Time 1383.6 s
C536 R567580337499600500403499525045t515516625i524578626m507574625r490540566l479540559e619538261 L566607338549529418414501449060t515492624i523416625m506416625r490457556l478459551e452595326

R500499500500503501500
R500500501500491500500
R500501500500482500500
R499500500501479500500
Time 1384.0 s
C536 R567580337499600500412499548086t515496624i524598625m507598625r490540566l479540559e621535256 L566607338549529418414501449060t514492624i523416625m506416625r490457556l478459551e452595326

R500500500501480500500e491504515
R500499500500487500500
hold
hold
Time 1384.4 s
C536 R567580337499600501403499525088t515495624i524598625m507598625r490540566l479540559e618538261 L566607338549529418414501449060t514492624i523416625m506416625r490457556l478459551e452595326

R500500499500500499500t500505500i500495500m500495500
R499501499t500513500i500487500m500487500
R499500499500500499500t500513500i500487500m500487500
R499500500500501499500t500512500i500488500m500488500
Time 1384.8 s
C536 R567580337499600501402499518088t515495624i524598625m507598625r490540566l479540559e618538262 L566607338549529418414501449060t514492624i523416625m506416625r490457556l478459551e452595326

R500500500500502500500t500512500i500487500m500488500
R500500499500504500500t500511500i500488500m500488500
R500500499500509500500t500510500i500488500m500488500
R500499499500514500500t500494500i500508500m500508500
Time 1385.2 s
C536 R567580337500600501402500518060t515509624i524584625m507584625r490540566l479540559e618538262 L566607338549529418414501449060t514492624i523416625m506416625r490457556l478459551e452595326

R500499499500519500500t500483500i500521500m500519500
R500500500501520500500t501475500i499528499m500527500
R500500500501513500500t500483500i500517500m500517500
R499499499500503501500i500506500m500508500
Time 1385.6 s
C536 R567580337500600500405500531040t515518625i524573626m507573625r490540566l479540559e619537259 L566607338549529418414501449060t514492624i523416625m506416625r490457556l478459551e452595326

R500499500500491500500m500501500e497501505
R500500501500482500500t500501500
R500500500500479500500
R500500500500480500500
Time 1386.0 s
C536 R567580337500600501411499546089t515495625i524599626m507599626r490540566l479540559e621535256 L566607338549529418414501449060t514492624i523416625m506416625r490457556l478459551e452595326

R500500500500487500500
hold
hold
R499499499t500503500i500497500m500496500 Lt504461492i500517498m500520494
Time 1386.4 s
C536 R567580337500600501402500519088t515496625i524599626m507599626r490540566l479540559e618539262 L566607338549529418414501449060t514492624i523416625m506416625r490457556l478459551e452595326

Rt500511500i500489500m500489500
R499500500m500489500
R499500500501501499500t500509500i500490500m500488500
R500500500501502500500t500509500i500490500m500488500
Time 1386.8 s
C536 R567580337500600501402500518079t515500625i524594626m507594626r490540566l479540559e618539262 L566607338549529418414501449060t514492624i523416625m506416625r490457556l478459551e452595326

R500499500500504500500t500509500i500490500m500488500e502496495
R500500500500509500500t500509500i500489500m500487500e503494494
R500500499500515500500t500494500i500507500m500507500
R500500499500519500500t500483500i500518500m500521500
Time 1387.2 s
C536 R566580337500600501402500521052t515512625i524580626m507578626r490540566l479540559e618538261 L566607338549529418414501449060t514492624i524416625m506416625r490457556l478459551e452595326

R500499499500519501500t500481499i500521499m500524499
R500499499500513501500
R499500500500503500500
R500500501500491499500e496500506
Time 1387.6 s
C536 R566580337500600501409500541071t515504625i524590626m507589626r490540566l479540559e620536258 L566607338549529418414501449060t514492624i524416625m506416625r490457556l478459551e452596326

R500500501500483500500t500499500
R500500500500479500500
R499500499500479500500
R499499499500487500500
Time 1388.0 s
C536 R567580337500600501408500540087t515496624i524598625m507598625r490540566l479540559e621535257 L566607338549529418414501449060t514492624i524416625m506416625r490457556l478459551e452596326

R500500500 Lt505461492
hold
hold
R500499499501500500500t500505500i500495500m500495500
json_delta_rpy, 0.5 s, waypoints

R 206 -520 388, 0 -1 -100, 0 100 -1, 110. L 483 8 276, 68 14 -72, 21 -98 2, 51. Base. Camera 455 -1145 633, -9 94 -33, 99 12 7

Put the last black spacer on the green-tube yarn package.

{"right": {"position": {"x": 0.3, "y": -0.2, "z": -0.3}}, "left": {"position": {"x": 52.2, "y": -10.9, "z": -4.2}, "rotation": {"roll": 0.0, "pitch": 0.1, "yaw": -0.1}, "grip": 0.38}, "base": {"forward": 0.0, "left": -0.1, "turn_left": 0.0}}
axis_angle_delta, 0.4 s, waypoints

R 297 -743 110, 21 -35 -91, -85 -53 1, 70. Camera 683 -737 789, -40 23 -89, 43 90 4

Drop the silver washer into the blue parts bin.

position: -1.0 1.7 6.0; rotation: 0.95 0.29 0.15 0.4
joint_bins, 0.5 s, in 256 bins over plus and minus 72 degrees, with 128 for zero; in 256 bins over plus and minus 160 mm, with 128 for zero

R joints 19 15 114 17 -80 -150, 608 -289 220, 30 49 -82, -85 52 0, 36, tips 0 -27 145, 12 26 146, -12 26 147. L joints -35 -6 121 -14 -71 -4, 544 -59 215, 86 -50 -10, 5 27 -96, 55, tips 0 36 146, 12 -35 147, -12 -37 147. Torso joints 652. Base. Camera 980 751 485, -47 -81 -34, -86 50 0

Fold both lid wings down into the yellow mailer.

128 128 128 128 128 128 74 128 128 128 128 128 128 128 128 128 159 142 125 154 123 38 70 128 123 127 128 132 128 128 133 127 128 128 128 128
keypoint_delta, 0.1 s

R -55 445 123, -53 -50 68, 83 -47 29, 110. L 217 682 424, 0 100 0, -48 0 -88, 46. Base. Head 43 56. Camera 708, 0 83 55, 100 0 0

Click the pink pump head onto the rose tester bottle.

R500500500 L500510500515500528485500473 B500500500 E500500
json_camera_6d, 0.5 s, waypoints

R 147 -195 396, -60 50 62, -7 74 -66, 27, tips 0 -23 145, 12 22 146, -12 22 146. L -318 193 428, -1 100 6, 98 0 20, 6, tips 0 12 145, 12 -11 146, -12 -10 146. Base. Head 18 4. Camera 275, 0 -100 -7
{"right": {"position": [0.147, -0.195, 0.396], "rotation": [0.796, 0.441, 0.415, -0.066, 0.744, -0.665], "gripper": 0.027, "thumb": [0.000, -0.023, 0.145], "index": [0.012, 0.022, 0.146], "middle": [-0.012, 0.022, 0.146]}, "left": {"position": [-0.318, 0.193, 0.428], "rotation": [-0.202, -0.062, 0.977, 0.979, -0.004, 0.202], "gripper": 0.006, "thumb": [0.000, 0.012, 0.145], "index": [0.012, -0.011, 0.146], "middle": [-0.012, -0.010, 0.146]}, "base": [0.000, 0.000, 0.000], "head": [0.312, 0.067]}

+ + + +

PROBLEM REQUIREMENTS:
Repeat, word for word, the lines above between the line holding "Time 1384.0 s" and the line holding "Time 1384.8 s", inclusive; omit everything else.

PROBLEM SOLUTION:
Time 1384.0 s
C536 R567580337499600500412499548086t515496624i524598625m507598625r490540566l479540559e621535256 L566607338549529418414501449060t514492624i523416625m506416625r490457556l478459551e452595326

R500500500501480500500e491504515
R500499500500487500500
hold
hold
Time 1384.4 s
C536 R567580337499600501403499525088t515495624i524598625m507598625r490540566l479540559e618538261 L566607338549529418414501449060t514492624i523416625m506416625r490457556l478459551e452595326

R500500499500500499500t500505500i500495500m500495500
R499501499t500513500i500487500m500487500
R499500499500500499500t500513500i500487500m500487500
R499500500500501499500t500512500i500488500m500488500
Time 1384.8 s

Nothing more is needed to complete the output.